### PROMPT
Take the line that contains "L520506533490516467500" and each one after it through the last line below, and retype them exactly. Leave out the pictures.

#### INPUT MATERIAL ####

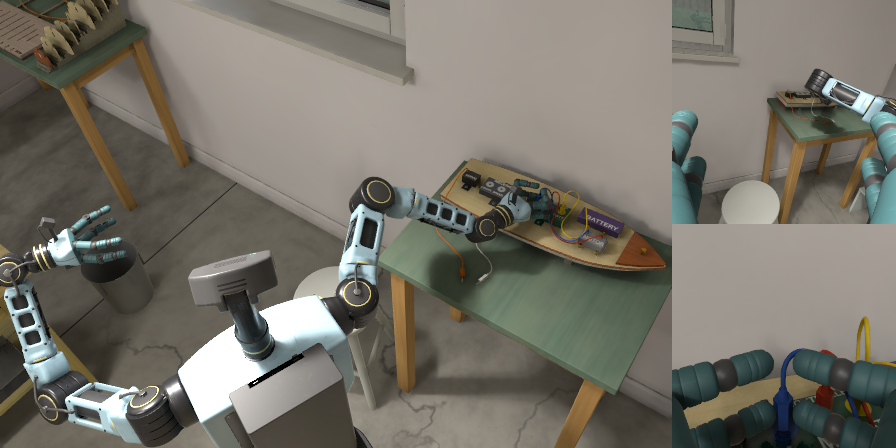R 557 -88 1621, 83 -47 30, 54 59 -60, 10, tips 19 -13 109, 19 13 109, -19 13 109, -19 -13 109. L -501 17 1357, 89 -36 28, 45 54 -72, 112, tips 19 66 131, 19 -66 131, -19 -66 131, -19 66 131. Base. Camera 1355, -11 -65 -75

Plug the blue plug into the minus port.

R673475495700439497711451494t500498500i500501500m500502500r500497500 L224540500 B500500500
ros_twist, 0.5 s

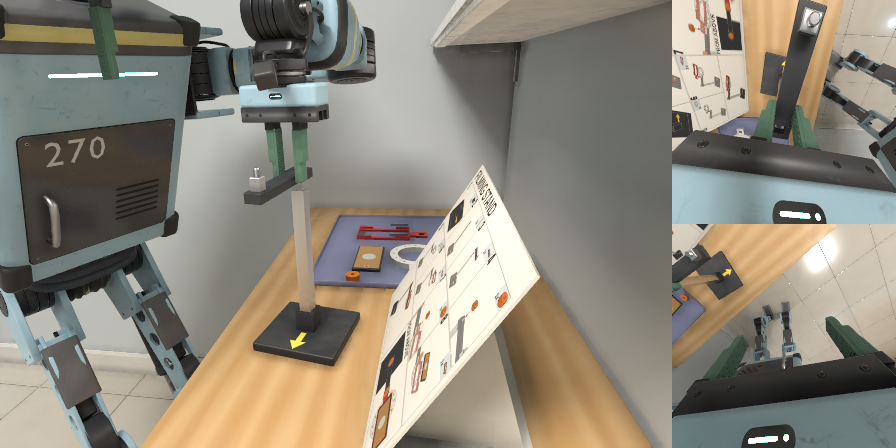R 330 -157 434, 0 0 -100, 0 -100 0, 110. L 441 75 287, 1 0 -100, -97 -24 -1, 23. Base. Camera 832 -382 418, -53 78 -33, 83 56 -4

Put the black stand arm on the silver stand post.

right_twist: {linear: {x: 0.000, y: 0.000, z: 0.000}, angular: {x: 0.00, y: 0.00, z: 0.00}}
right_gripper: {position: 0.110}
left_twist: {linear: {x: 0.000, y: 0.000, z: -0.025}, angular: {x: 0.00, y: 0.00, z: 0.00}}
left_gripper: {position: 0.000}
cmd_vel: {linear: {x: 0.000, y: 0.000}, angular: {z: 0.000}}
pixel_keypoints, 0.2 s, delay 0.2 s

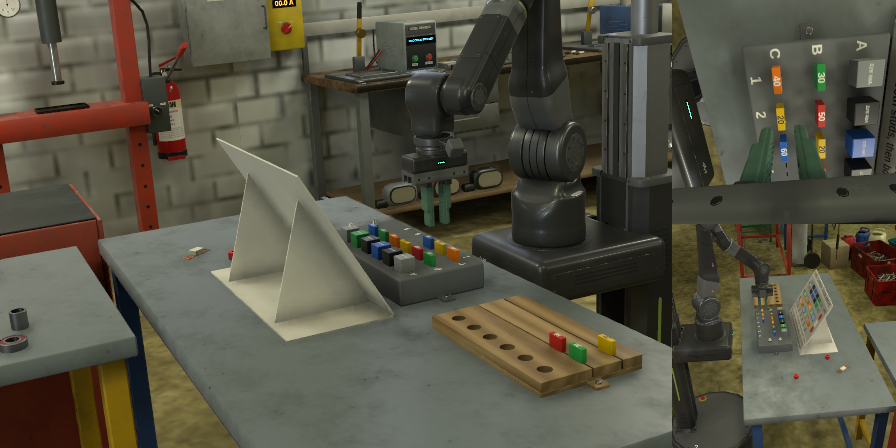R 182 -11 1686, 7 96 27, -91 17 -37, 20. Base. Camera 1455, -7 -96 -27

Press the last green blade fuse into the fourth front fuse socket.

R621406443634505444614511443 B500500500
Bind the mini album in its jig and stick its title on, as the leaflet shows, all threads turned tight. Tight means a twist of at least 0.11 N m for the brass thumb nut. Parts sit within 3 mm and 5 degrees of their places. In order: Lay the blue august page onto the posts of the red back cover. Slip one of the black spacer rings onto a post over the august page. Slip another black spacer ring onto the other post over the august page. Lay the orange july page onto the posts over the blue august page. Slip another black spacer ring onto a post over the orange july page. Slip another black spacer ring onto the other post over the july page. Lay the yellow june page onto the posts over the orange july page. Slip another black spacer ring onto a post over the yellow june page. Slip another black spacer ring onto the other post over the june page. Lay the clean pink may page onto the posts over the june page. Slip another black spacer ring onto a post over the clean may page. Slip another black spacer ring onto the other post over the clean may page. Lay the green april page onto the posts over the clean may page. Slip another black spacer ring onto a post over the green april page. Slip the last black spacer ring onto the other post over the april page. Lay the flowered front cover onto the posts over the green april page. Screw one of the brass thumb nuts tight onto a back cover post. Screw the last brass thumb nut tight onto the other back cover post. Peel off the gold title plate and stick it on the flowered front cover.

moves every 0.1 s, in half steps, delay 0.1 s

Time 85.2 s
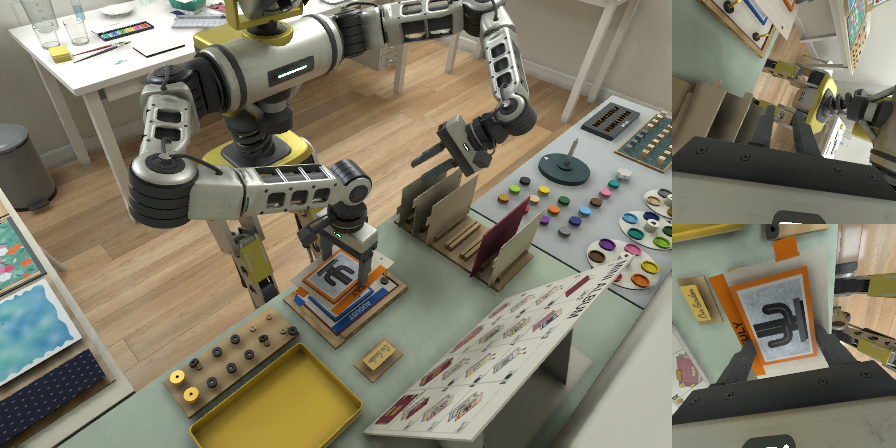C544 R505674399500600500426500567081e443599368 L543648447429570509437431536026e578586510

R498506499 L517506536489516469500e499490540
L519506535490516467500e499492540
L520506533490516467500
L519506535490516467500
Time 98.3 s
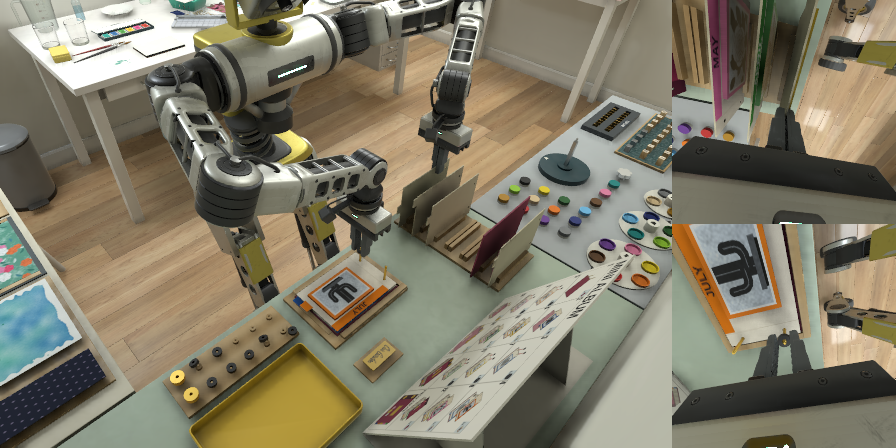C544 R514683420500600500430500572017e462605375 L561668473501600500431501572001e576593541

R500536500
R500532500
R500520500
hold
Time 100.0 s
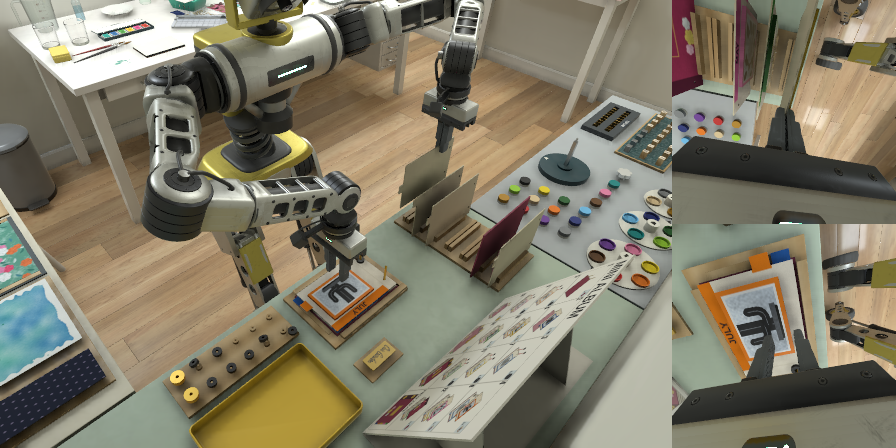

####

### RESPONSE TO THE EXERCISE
L520506533490516467500
L519506535490516467500
Time 98.3 s
C544 R514683420500600500430500572017e462605375 L561668473501600500431501572001e576593541

R500536500
R500532500
R500520500
hold
Time 100.0 s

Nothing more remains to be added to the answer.